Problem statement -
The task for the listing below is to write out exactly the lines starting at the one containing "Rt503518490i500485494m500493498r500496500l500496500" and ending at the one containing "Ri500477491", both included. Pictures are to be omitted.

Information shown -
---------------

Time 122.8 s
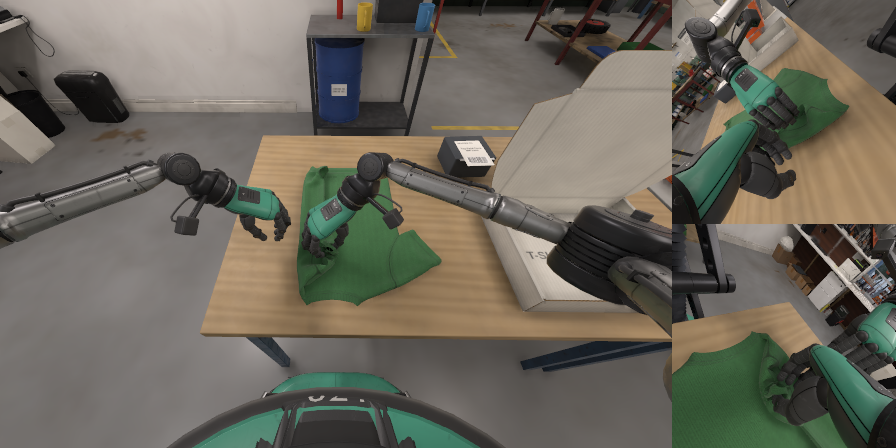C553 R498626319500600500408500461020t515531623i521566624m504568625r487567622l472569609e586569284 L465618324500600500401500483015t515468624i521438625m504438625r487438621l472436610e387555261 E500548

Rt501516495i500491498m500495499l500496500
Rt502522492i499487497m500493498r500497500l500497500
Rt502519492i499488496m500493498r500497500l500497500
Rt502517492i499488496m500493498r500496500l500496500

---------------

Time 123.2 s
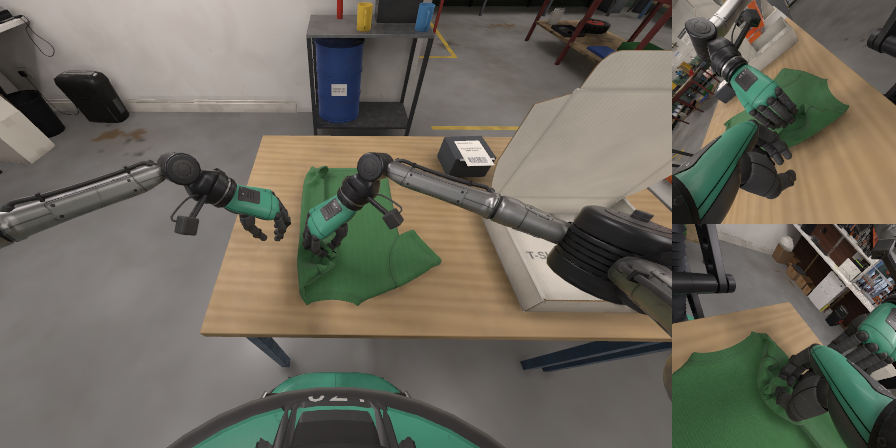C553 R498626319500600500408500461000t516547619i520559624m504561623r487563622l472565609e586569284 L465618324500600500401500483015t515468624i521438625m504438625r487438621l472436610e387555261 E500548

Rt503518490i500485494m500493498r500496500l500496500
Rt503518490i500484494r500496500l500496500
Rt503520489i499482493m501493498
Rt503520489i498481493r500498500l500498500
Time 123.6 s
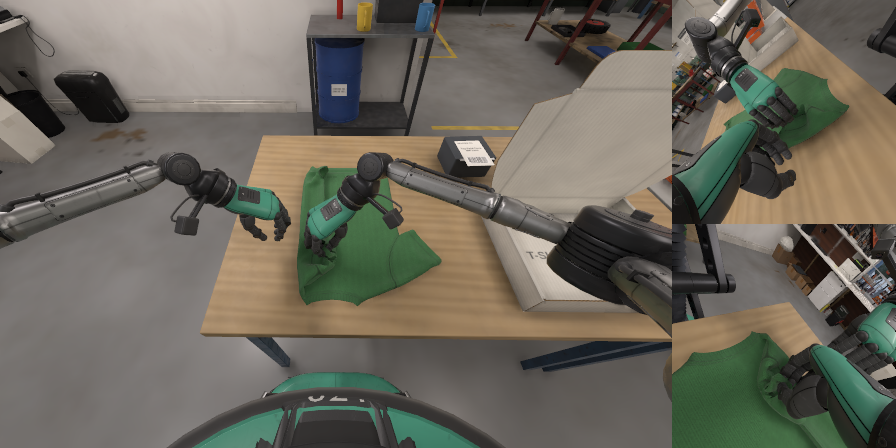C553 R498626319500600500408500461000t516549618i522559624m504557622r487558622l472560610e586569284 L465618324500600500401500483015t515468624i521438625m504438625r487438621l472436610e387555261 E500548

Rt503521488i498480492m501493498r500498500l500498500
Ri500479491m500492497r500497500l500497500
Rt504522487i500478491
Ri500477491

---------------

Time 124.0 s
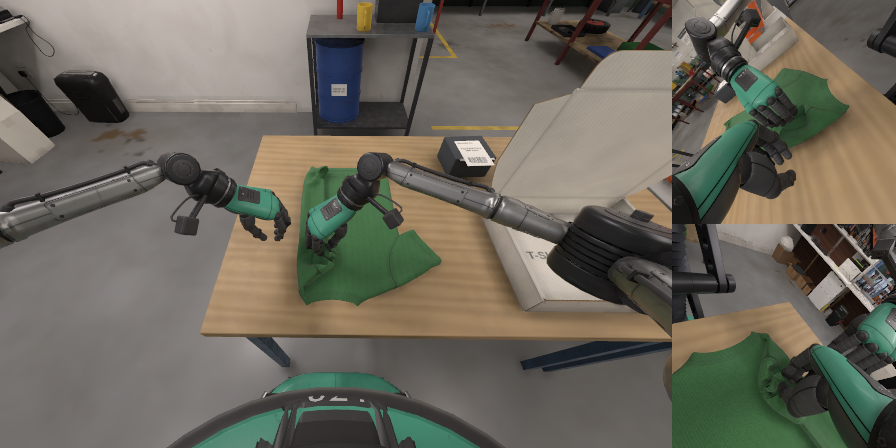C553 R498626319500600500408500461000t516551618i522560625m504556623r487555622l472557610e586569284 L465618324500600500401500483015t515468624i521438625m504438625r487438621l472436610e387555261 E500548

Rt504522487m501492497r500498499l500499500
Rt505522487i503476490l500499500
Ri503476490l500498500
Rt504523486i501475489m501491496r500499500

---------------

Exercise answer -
Rt503518490i500485494m500493498r500496500l500496500
Rt503518490i500484494r500496500l500496500
Rt503520489i499482493m501493498
Rt503520489i498481493r500498500l500498500
Time 123.6 s
C553 R498626319500600500408500461000t516549618i522559624m504557622r487558622l472560610e586569284 L465618324500600500401500483015t515468624i521438625m504438625r487438621l472436610e387555261 E500548

Rt503521488i498480492m501493498r500498500l500498500
Ri500479491m500492497r500497500l500497500
Rt504522487i500478491
Ri500477491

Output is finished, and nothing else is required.